Dimensions support mathematical expressions:

```{code-block} python

>>> speed_dim = u.dimension("length / time")
>>> speed_dim
PhysicalType({'speed', 'velocity'})

```

Multi-word dimension names require parentheses in expressions:

```{code-block} python

>>> activity_dim = u.dimension("(amount of substance) / (time)")
>>> activity_dim
PhysicalType('catalytic activity')

```

For more details, see the [Dimensions Guide](guides/dimensions.md).

### Units

Units specify the scale and dimension of measurements. The same dimension can be measured in many different units:

```{code-block} python

>>> meter = u.unit("m")
>>> meter
Unit("m")

```

Units can be combined arithmetically:

```{code-block} python

>>> velocity_unit = u.unit("km") / u.unit("h")
>>> velocity_unit
Unit("km / h")

```

Get the dimension of a unit:

```{code-block} python

>>> u.dimension_of(meter)
PhysicalType('length')

```

For more details, see the [Units and Systems Guide](guides/units_and_systems.md).

### Unit Systems

Unit systems define consistent sets of base units for specific domains. `unxt` provides built-in unit systems and tools for creating custom ones.

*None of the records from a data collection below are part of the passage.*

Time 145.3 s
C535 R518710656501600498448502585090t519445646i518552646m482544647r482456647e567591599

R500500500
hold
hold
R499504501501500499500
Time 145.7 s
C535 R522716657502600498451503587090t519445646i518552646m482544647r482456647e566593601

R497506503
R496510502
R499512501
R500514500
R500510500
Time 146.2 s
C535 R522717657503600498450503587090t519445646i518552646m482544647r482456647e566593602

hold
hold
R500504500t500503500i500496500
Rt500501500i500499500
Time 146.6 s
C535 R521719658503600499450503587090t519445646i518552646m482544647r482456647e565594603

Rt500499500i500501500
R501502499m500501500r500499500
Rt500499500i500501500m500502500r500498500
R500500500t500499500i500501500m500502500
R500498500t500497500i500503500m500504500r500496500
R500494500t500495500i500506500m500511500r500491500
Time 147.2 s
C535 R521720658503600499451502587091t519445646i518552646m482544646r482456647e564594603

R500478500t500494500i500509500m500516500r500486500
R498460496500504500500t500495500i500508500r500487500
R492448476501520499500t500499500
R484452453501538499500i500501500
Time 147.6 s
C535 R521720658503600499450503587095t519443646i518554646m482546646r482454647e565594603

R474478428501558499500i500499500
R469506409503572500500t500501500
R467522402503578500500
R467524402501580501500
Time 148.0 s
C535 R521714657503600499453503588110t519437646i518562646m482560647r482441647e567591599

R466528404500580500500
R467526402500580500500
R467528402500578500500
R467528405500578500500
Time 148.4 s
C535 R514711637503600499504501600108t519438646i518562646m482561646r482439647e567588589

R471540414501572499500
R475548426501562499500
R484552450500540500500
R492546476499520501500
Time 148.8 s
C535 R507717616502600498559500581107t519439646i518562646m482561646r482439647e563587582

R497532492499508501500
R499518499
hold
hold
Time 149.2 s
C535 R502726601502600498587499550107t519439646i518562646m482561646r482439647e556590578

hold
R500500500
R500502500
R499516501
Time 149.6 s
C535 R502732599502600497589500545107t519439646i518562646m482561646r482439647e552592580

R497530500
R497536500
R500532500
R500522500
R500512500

#### Built-in Unit Systems

```{code-block} python

>>> si = u.unitsystem("si")
>>> si
unitsystem(m, kg, s, mol, A, K, cd, rad)

>>> cgs = u.unitsystem("cgs")
>>> cgs
unitsystem(cm, g, s, dyn, erg, Ba, P, St, rad)

>>> galactic = u.unitsystem("galactic")
>>> galactic
unitsystem(kpc, Myr, solMass, rad)

>>> solarsystem = u.unitsystem("solarsystem")
>>> solarsystem
unitsystem(AU, yr, solMass, rad)

```

#### Composing Units from a Unit System

Once you have a unit system, you can get units for any physical dimension by indexing the system:

```{code-block} python

>>> usys = u.unitsystem("si")

>>> usys["length"]
Unit("m")

>>> usys["velocity"]
Unit("m / s")

>>> usys["energy"]
Unit("m2 kg / s2")

```

You can use unit system units to create quantities:

```{code-block} python

>>> q = u.Quantity(10, usys["velocity"])
>>> q
Quantity(Array(10, dtype=int32, ...), unit='m / s')

```

#### Custom Unit Systems

Create custom unit systems by specifying base units:

```{code-block} python

>>> custom_usys = u.unitsystem("km", "h", "tonne", "degree")
>>> custom_usys
unitsystem(km, h, t, deg)

>>> custom_usys["velocity"]
Unit("km / h")

```

#### Dynamical Unit Systems

For domains like gravitational dynamics, use dynamical unit systems where $G = 1$:

```{code-block} python

>>> from unxt.unitsystems import DynamicalSimUSysFlag

>>> usys = u.unitsystem(DynamicalSimUSysFlag, "kpc", "Myr")
>>> usys  # doctest: +SKIP
unitsystem(kpc, Myr, ...)

```

For more details, see the [Unit Systems Guide](guides/units_and_systems.md).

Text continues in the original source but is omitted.